Company accounts for the previous financial year are ususally published within 9 months of end of that financial year. Having an interest in the financial health of private forensic science providers, it was something I kept an eye on. I mentioned this on twitter:
I no longer have access to my twitter account having left the platform and the twitter archive I downloaded doesn’t allow access to threaded tweets below the headline tweet for some reason, but I wasn’t overly concerned that Cellmark’s accounts were late. In fact I gave them more than the benefit of the doubt. With hindsight, I regret that somewhat. One of my reasons for not being overly concerned was the upbeat message from the previous year published in the accounts of 2020.
The thing about private companies and management of them is this: for the outside observer you don’t learn much when things go well for a company. No-one is that bothered when profits are good, companies are growing and share prices are rising. You learn everything about them when times are bad.
By the end of January though, I was getting concerned.
When accounts for 2021 were finally published in May 2023, they had returned to losses and alarmingly, even though they were yet to publish the accounts for 2022, they were already describing that year as ‘challenging’. The drop in volumes of submissions a key component.
The directors go further in their review, “a challenging year in 2022” translating into “more significant losses”. The long term message, however, was one of positivity. The difficulty for the target audience for these comments was, now that you’ve published these accounts so late, can we really trust what you are saying to us?

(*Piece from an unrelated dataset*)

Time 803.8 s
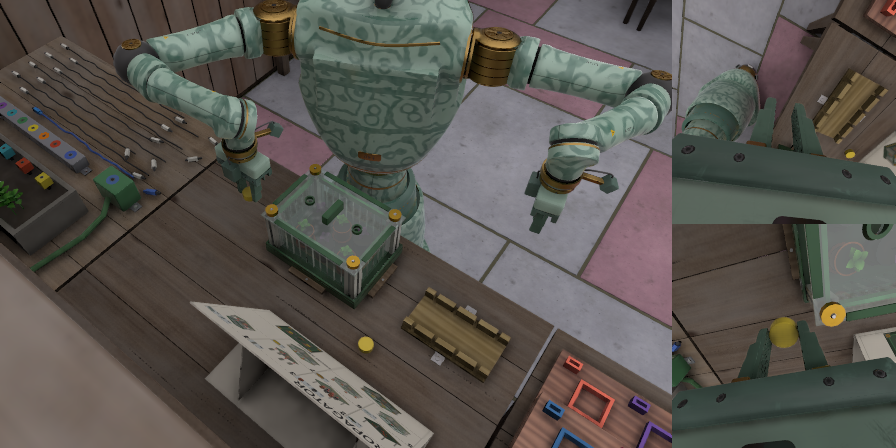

Whilst the company had the benefit of knowing precisely the state of the business in May 2023; bankers, suppliers, creditors didn’t have that luxury and if they hadn’t investigated the situation when the company accounts became overdue (a red flag for all businesses), this set of accounts may have given them cause to do so now.
Things were about to get a lot worse. My posts on twitter and linkedin about the accounts of private forensic science providers were starting to gain traction and I began receiving private messages from a variety of sources with information regarding Cellmark.

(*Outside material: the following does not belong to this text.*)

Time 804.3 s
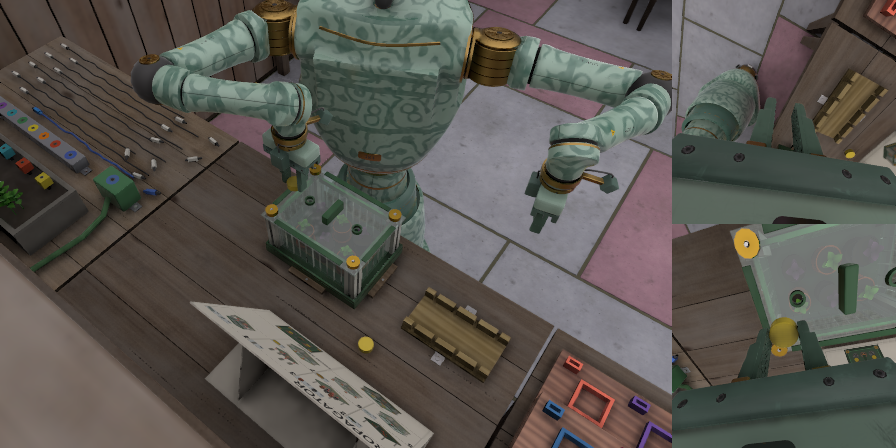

Jungle drums may be telling the truth or maybe not and I had no way of knowing the difference from the outside. Journalists were asking me if I could corroborate the information they had received, tales of delayed payments to suppliers and staff, stocks of critial laboratory reagents running out, none of which I could help corroborate. All I could say was how out of character it was for Cellmark to publish their accounts so late, but that perhaps it was a one-off. Whilst very alarmed by what I was hearing, from my point of view all I could see were good people under immense pressure, doing everything they could to keep their business going, protecting jobs for their staff. I hoped that they would return to their previous behaviours asap and publish their accounts on time. But things were about to get worse.
December 2023 and I realised that we were at the end of the private forensic provider business cycle - from twitter:
By the time Cellmark published their accounts for 2022, in May of 2024 it was obvious why Cellmark may have wished to keep those results under wraps for as long as they possibly could.

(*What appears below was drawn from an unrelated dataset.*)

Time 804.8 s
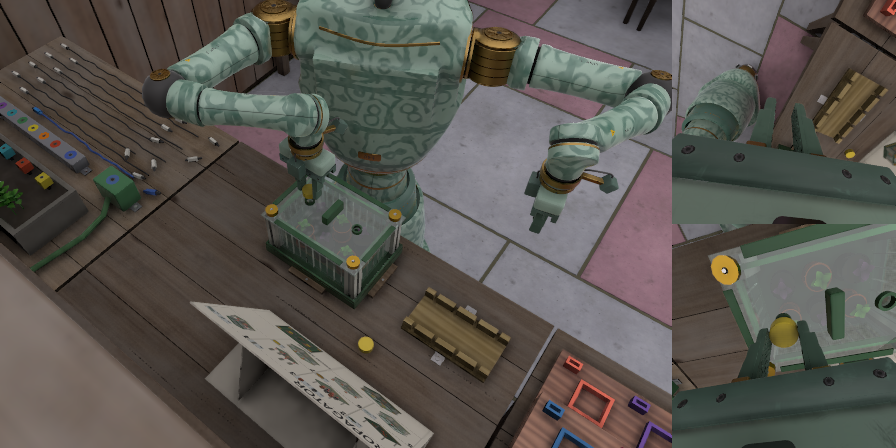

Huge, huge loss. Just short of its record loss in 2018 that triggered Labcorp’s exit. Not only that, but 2023 was a loss too, although no sign of those accounts either. Another postive spin on things from the directors but after the previous year’s positive spin, what are interested parties supposed to do with this? It looked like the end for Cellmark.
In July 2024 the UK Competition and Markets Authority (CMA) announced that it had launched an investigation into Eurofins' takeover of the British company Cellmark, an operation it fears will have an adverse impact on competition in the market. Its findings would lay bare Cellmark’s financial troubles and how close it came to collapse which would have triggered an uncontrolled exit from the forensic science market wreaking havoc in the criminal justice system.